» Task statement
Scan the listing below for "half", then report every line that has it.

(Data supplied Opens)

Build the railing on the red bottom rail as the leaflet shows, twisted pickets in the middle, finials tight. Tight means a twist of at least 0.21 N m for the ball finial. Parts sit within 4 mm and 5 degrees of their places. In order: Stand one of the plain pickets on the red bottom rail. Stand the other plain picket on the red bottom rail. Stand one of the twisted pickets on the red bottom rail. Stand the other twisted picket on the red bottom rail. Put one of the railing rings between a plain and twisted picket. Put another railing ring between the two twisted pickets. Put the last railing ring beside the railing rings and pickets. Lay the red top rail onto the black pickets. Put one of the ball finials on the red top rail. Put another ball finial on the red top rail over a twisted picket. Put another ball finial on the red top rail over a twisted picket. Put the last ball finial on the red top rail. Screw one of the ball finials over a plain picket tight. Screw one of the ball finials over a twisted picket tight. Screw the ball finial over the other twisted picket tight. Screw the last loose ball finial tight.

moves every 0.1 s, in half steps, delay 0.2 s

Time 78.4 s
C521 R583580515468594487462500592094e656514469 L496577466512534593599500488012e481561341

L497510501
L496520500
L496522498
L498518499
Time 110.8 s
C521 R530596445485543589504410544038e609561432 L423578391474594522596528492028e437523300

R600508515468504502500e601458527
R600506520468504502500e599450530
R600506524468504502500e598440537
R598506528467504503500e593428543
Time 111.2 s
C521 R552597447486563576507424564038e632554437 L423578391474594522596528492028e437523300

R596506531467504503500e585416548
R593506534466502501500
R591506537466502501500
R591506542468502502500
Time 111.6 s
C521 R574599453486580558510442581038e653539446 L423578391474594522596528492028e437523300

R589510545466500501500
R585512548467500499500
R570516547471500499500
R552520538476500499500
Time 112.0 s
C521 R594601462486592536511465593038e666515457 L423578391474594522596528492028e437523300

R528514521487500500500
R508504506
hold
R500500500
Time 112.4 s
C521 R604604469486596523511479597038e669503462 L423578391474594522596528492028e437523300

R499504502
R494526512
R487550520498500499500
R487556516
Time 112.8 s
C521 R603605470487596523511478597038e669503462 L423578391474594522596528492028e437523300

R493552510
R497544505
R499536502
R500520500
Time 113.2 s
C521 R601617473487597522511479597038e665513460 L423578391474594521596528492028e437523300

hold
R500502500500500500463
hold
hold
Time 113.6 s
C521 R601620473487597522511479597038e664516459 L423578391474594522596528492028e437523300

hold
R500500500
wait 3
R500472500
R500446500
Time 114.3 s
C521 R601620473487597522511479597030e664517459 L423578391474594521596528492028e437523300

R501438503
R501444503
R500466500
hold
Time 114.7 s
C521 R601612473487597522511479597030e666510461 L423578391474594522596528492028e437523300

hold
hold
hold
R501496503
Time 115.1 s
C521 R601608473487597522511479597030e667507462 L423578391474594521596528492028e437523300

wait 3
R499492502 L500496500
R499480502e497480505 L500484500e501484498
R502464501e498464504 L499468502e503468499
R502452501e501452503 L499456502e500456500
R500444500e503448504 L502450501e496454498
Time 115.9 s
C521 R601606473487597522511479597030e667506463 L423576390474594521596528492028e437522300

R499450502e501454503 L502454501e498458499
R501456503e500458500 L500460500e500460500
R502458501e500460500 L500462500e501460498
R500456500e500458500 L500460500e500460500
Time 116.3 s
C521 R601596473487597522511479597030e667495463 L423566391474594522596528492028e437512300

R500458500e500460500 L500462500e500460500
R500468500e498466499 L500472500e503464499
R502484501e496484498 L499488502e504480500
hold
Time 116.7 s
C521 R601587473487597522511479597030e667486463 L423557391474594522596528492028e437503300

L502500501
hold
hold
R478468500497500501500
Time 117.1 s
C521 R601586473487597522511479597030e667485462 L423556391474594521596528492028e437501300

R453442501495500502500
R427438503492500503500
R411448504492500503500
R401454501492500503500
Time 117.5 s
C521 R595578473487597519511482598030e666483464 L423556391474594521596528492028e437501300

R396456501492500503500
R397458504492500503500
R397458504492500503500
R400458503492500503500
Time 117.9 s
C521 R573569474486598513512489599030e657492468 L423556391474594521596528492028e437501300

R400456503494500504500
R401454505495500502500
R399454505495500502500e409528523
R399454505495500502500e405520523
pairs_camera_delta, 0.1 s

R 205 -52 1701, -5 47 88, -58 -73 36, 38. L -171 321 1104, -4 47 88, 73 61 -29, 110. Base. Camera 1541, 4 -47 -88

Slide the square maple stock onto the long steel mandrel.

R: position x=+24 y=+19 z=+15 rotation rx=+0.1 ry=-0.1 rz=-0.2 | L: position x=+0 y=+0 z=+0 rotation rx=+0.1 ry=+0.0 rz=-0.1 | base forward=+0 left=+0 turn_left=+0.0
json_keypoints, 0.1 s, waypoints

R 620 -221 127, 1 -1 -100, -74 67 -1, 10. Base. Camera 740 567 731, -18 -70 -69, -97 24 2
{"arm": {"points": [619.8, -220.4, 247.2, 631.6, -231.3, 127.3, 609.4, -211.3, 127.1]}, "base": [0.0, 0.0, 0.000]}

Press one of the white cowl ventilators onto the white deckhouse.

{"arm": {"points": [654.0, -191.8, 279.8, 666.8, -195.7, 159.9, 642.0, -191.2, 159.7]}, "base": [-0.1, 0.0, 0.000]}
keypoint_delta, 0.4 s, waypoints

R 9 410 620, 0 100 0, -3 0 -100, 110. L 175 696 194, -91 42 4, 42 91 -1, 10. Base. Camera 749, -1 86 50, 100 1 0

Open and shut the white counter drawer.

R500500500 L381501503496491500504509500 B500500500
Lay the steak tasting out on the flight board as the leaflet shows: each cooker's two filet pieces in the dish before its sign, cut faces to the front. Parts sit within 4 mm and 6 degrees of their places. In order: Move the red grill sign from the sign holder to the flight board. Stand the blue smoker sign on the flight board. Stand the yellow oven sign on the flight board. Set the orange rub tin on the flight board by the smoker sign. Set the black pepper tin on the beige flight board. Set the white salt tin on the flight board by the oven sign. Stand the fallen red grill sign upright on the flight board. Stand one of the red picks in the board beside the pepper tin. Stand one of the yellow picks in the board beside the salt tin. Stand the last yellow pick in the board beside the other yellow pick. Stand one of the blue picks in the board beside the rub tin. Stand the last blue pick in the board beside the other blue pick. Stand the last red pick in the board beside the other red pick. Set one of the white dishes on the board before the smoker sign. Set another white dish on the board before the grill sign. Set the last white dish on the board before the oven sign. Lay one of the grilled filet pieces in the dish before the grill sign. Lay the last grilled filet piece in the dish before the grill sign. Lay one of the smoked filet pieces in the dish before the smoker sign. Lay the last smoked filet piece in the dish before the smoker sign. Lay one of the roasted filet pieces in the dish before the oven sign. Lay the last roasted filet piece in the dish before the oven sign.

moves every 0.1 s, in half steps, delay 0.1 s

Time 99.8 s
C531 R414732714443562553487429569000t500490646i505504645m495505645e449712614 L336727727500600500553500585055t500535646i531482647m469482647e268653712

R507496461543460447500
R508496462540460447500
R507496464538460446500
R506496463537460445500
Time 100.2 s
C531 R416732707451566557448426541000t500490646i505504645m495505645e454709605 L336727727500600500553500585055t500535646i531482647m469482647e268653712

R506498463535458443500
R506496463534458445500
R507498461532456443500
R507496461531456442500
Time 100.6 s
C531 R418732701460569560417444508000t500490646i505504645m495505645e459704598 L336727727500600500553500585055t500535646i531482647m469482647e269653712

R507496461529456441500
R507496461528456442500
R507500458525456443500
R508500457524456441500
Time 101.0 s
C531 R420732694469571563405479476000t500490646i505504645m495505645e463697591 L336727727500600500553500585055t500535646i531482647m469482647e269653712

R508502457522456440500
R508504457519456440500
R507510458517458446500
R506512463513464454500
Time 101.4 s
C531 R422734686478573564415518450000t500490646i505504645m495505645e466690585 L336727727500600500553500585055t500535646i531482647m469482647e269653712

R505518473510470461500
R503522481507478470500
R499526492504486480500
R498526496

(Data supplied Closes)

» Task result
moves every 0.1 s, in half steps, delay 0.2 s
moves every 0.1 s, in half steps, delay 0.1 s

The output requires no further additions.